RAG Cost Optimization
Vector DB Pricing - The Real Numbers
The gap between pricing page estimates and actual bills averages 2.5-4×:
| Database | 1M Vectors | 10M Vectors | 100M Vectors |
|---|---|---|---|
| Pinecone | $70-$150/mo | $800-$2,500 | $15,000-$28,000 |
| Weaviate Cloud | $180-$320 | $900-$1,600 | $6,000-$12,000 |
| Qdrant Cloud | $150-$280 | $750-$1,400 | $5,500-$10,000 |
| pgvector (RDS) | $120-$200 | $600-$1,200 | $4,000-$8,000 |
| Qdrant self-hosted | $90-$160 | $450-$850 | $2,800-$5,500 |
Fine-Tuning ROI
The distillation pattern is 2026's dominant approach: use a frontier model as "teacher" to generate synthetic training data, then fine-tune a cheap model as "student." Result: 10× cheaper inference with near-frontier quality on your domain.
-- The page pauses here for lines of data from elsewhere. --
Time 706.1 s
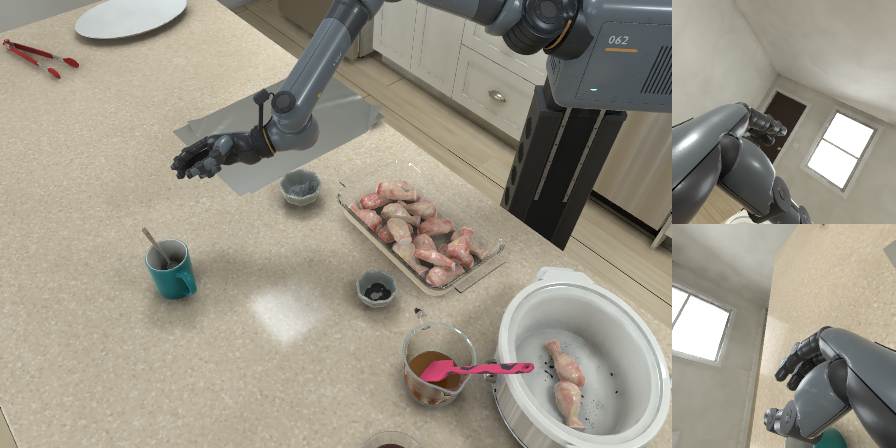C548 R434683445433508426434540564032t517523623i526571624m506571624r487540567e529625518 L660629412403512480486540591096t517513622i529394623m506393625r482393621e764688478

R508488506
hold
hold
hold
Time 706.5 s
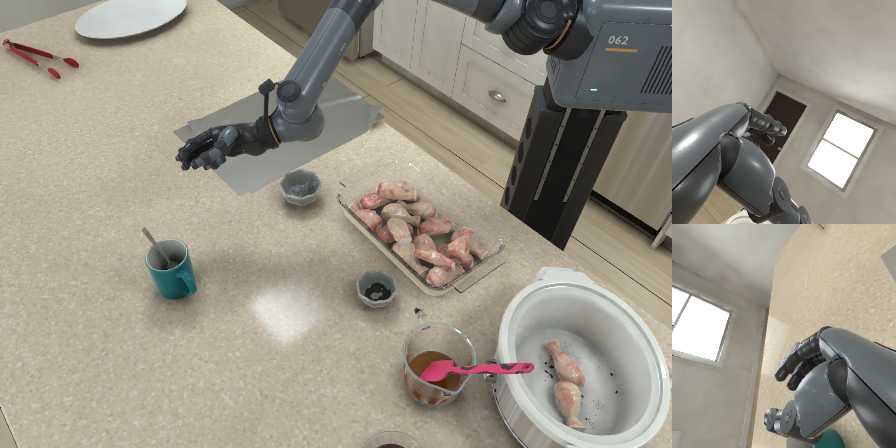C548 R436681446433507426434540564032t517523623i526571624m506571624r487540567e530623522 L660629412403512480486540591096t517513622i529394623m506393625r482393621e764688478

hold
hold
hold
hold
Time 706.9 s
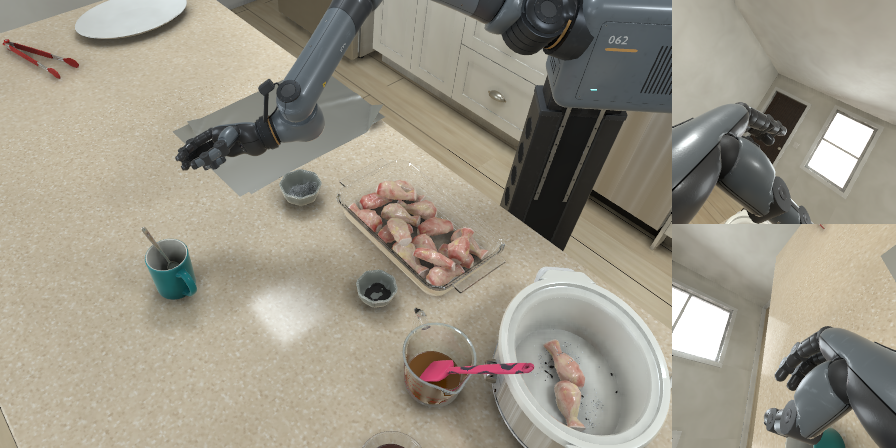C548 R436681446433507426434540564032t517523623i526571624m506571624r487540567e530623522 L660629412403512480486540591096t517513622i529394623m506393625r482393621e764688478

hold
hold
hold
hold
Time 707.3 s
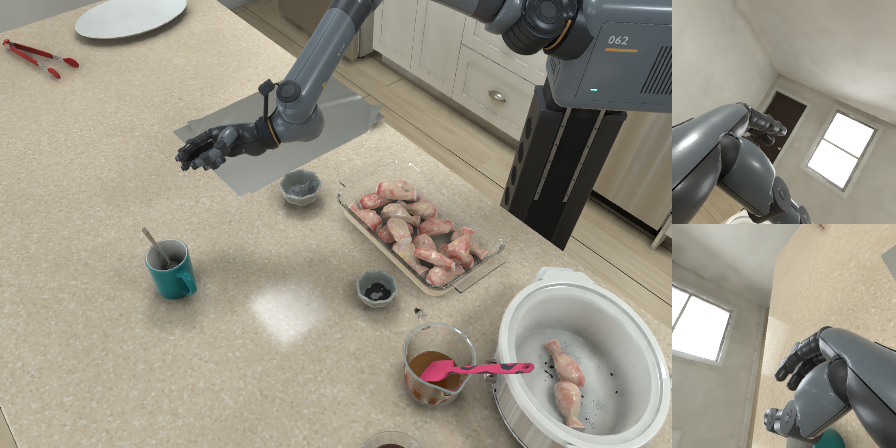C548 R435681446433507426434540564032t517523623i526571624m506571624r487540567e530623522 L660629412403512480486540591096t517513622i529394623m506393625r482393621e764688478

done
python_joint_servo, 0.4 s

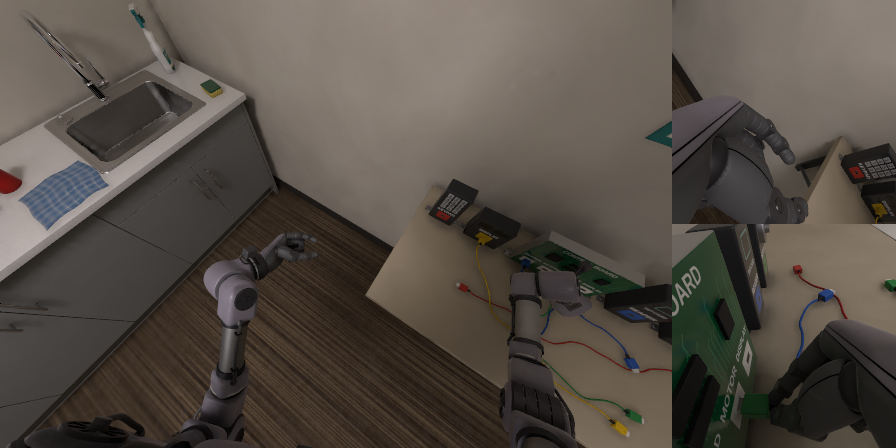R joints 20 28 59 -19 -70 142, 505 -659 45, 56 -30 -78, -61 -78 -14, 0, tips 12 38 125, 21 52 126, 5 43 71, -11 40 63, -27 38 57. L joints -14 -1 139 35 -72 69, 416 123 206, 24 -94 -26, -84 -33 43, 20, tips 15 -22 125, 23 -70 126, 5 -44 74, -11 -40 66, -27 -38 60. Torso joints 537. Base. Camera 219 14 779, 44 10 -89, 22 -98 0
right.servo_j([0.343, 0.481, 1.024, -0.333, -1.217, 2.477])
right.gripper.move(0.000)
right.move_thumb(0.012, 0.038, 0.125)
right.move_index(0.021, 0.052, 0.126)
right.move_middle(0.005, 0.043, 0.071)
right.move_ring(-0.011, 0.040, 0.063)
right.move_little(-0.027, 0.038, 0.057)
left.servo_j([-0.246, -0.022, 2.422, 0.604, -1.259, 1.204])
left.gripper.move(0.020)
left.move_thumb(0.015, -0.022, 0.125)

| When It Saves Money | When It Wastes Money |
|---|---|
| High-volume, narrow-domain (>100K req/month) | Low volume (<10K req/month) |
| Need consistent output format prompting can't achieve | Rapidly changing requirements |
| Can replace $3-$15/MTok model with $0.10-$0.40 | General-purpose tasks where frontier models excel |
| ROI: $5K fine-tuning → saves $2K/month → 2.5 month payback | When RAG can provide the domain knowledge instead |
The Complete Cost Optimization Playbook
🏃 Quick Wins (Week 1 - 30-50% savings)
- Audit current spend - know your cost per query, per feature, per user
- Switch simple tasks to cheap models - GPT-4.1 nano ($0.10) or Gemini Flash-Lite ($0.10)
- Enable prompt caching - Anthropic (90% on hits) and OpenAI (50%) support it natively
- Use Batch API for non-real-time workloads - instant 50% discount
📈 Medium-Term (Weeks 2-4 - additional 20-40%)
- Implement model routing - send 70%+ of queries to cheap models
- Add semantic caching - eliminates 30%+ of redundant API calls
- Compress prompts - structured formats, strip verbose instructions
- Right-size vector DB - reduce replication, clean unused indexes
🎯 Strategic (Months 2-6 - additional 20-50%)
- Fine-tune/distill for high-volume narrow tasks
- Self-host if >50M tokens/day sustained
- Quantize self-hosted models (4-bit AWQ for GPU, GGUF for CPU)
- Switch to open-source embeddings for high-volume RAG
The Bottom Line
A disciplined team applying these techniques can realistically cut AI production costs by 70-90% while maintaining equivalent output quality. The biggest lever is model selection (cheap models for easy tasks), followed by caching, then batching. Self-hosting and fine-tuning deliver the largest absolute savings at scale. And run a quarterly model audit - prices drop ~10× per year for equivalent quality.